The above data compression methods are designed on the premise that the sensor network data are not correlated. However, there is a strong correlation between the data collected by the transmission line online monitoring network. Transmission line state parameters include as air temperature, air humidity, tower base temperature and humidity, wind speed, vibration signal, and leakage current. The numerical change of these parameters in the time dimension is a continuous process, and for a specific parameter, the data collected at several continuous acquisition points have great correlation. Therefore, considering the correlation of transmission line monitoring data in the time dimension, the space dimension and the parameter dimension can further eliminate redundancy, improve the compression rate and reduce network transmission energy consumption. Kasirajan et al. [10] proposed a data compression method based on source node and target node estimation. The estimated value on the source node is similar to the data value of each sample. The algorithm first quantifies the difference between the data sample and its estimated value, and then transmits it to the next hop node instead of the actual data sample, which reduces the amount of data transmission. Finally, the compressed data will be restored to the original data in the estimator in the next hop node or the base station. Marcelloni and Vecchio [11] proposed a simple compression algorithm for WSN nodes. The scheme uses the high correlation of sample data to calculate the size of each data after compression, and obtains a dynamic temporary compression dictionary from the sink node. There is a high correlation continuously. Usually, the sample collected by a sensor is on a node. The algorithm can calculate the dynamic obtained from the sensor by the compressed version of each value.
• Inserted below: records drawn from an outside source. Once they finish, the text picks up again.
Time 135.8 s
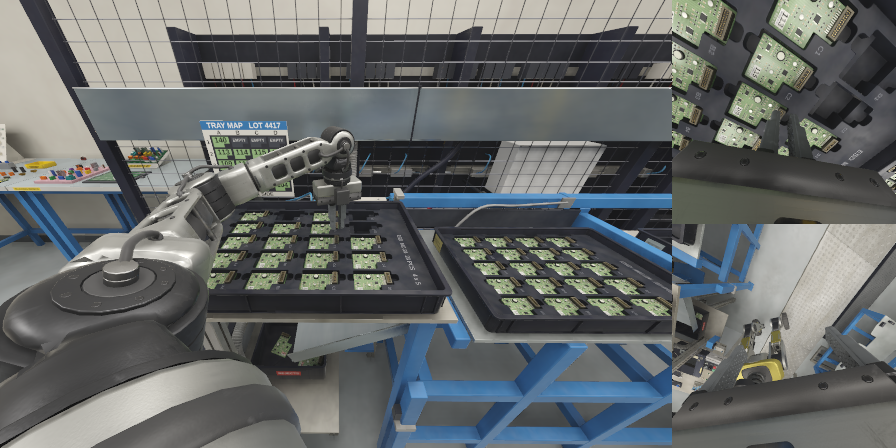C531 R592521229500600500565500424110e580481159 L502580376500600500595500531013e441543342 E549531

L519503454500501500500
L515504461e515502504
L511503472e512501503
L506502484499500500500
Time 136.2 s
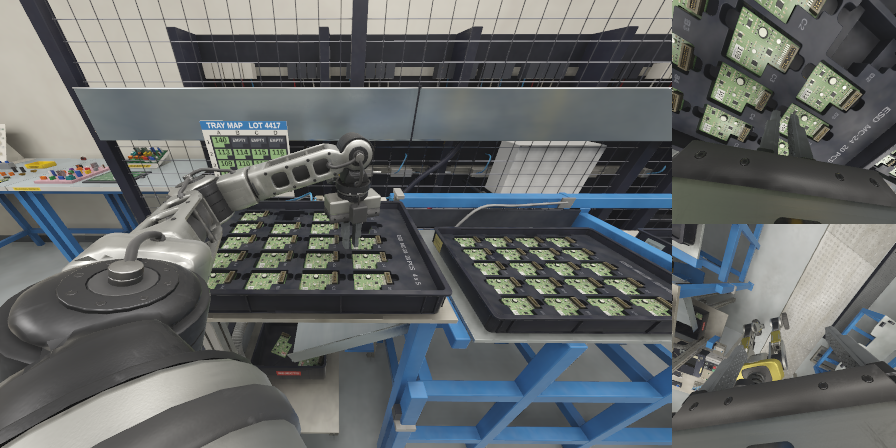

The size of the very small dictionary used is determined by an Analogue-to-Digital Conversion (ADC) resolution.

Wavelet has a wide range of theoretical applications in the field of data compression in wireless sensor networks. Most of the research is to compress data by mining the correlation between time and space. In the transmission line monitoring environment, the coupling relationship between parameters is relatively complex. Adding these relationships and using them for data compression can better improve compression efficiency. Zhu et al. [12] proposed an adaptive multi-modal data compression algorithm based on wavelet. The algorithm uses the least square estimation method to estimate the relevant data. The feature data are abstracted into a matrix, and then the wavelet transform is used for spatio-temporal correction, which can effectively make use of the correlation between the data and improve the compression ratio of the algorithm. Xiao et al. [13] improved the wavelet data compression algorithm, pointed out the linear relationship between different data, and can directly express the relationship between collected data with a straight line. However, in practice, the interaction mechanism between related parameters is complex, and the simple linear fitting method cannot express the correlation of parameters, which will cause serious data compression error.
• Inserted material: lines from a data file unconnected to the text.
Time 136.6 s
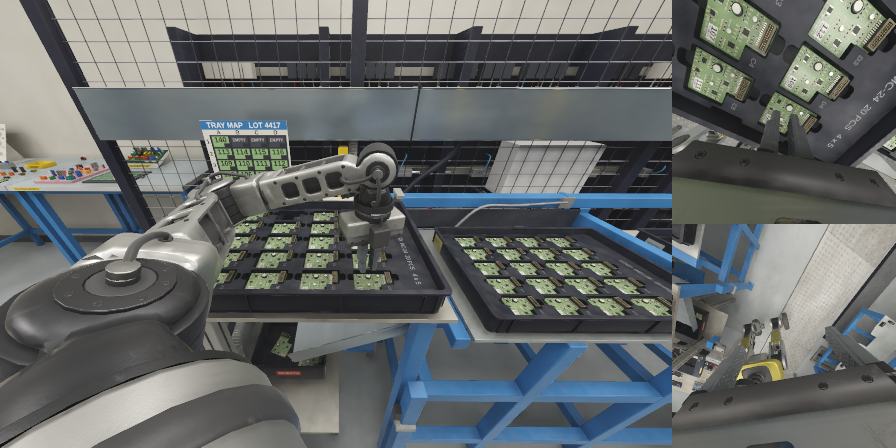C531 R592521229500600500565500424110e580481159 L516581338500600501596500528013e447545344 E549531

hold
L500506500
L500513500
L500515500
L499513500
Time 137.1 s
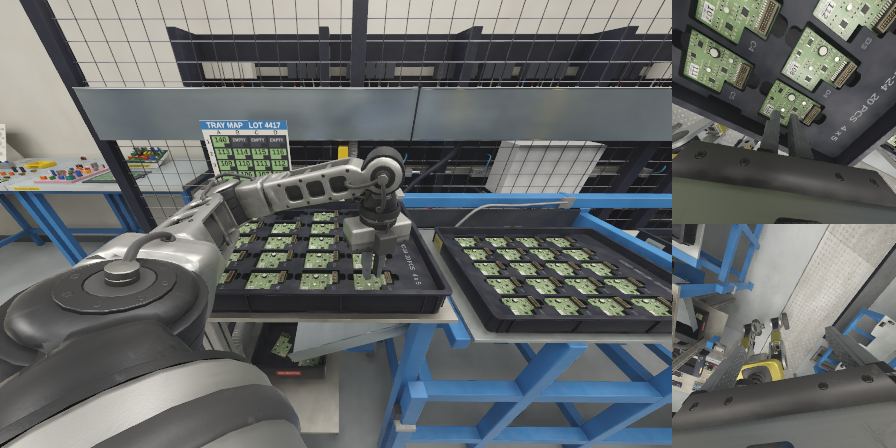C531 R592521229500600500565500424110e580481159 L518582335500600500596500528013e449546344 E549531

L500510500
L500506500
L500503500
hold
According to the continuity characteristics of temporal and spatial changes of transmission line WSN monitoring data and different degrees of correlation between monitoring parameters, a wavelet correlation neighborhood index sequence algorithm (WCNIS) compression algorithm for transmission line environmental data considering both time correlation and parameter correlation of environmental data is proposed in this paper, Firstly, the redundant data are removed by wavelet transform, and then the data are compressed by dynamic compression algorithm. Data compression efficiency is further improved through parameter correlation, so as to reduce the amount of data transmission in the network, reduce node energy consumption and prolong network life.
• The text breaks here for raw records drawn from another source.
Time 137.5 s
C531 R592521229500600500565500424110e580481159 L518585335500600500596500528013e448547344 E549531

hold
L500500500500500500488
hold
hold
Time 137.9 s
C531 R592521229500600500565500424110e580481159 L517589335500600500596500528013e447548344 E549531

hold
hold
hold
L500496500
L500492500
2. Compression Algorithm of Transmission Line Online Monitoring Network

2.1. Network Architecture of the Algorithm

In order to realize real-time data transmission, this paper establishes the transmission line transmission architecture of wireless transmission packet based on chain network structure. The system design framework is shown in Figure 1. The real-time data transmission is realized on the premise of ensuring the transmission time. The data transmission network model is established according to the transmission layer structure of the transmission line condition monitoring system, and the data transmission network model is established by using optical fiber, ZigBee and cellular network wireless communication. The network with minimum delay and low cost is selected through multiple simulations. Since the data are finally transmitted directly from the substation or base station to the data center, the control center does not appear in the model. The default data transmission mode is that the substation or base station transmits the data to the data center through the power grid or high-speed and high-reliability transmission mode.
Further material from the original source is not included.